上振れシナリオとしては相場サイクルが早期に金融相場入りする可能性が挙げられる。FRBが金融緩和に転じるのはまだ当分先と想定しているが、米国景気の先行き次第では23年後半に「予防的緩和」に転じる可能性もあり、その場合は「不景気の株高」の様相が色濃く出るだろう。また、その逆もあり得る。米国景気が粘り腰を見せ、それほど景気が悪化しないというシナリオである。すでにISM製造業景気指数は拡大・縮小の境である50を下回り企業の景況感で測れば米国は不況に突入している。ただし、同指数の50割れは通常の不況では(つまりリーマンショックなどの超ド級の景気後退でなければ)6ヶ月未満に収まるのが過去のパターン。今回、景気減速を招いている要因である利上げが減速・停止に向かえば景気減速そのものも止まってくるだろう。

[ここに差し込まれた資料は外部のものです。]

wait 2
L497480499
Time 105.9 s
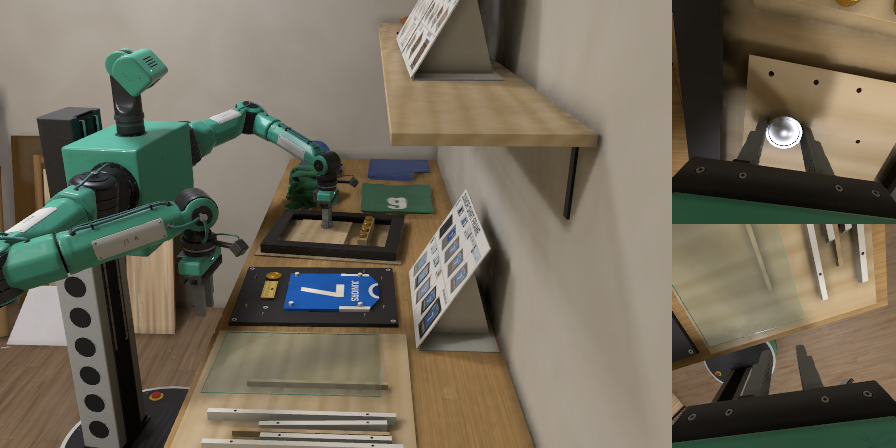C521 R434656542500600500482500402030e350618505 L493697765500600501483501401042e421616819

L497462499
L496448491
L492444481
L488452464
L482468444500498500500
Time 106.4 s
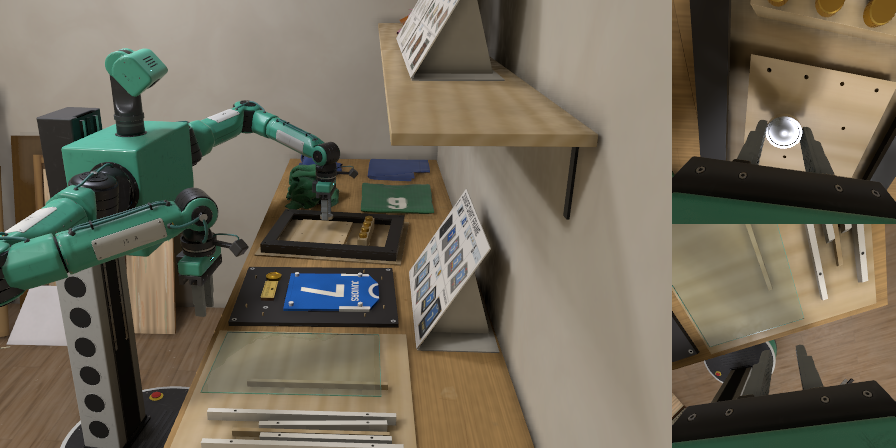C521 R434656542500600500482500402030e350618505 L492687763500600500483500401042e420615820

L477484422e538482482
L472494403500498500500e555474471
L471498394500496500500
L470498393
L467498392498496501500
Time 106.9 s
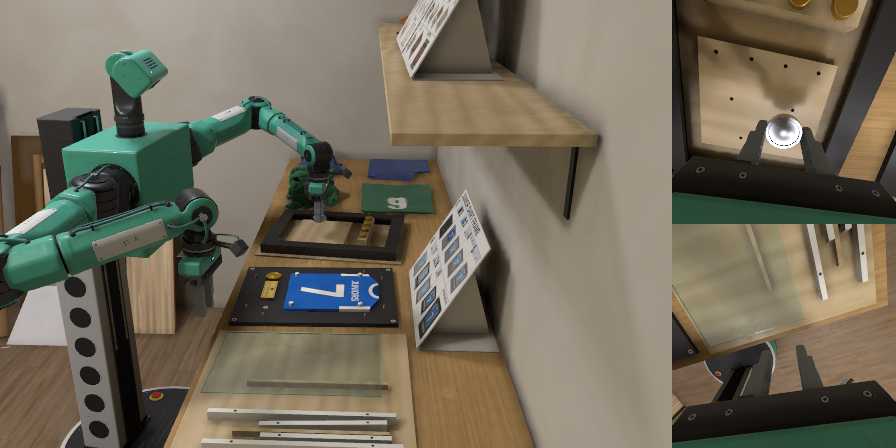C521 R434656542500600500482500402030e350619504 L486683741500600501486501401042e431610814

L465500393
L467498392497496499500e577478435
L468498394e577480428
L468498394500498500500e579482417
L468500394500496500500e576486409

意外に景気の底が浅く、早い底入れ~回復となる可能性も捨てきれない。なにしろ労働市場が堅調で、これは構造変化によるところも大きく、過去の景気後退局面で見られたような失業率の上昇は今回はないかもしれない。そうなると「景気後退」という認定がなされない、ただの「景気減速」で乗り切ってしまうシナリオは充分あり得るだろう。

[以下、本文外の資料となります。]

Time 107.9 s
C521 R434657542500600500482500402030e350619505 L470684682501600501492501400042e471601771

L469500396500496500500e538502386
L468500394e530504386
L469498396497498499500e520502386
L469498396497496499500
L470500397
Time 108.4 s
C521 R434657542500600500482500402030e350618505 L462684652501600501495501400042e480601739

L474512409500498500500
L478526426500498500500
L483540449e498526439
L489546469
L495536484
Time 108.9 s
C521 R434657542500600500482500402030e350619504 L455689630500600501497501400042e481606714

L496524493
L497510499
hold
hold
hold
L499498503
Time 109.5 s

いずれにせよ、景気減速のなか利上げの打ち止め、さらにその先の金融緩和期待で上げる相場になる。いわゆる「不景気の株高」である。

23年の有望セクターとしては、FRBの利上げ停止・長期金利の低下をメインシナリオとすれば22年に金利上昇で売られたグロース株の戻りに賭ける戦略に妙味があるだろう。加えて、世界景気減速に対する安全策として内需ディフェンシブ・セクターも有望だ。この両セクターへの投資は分散効果の点からも魅力的だと考える。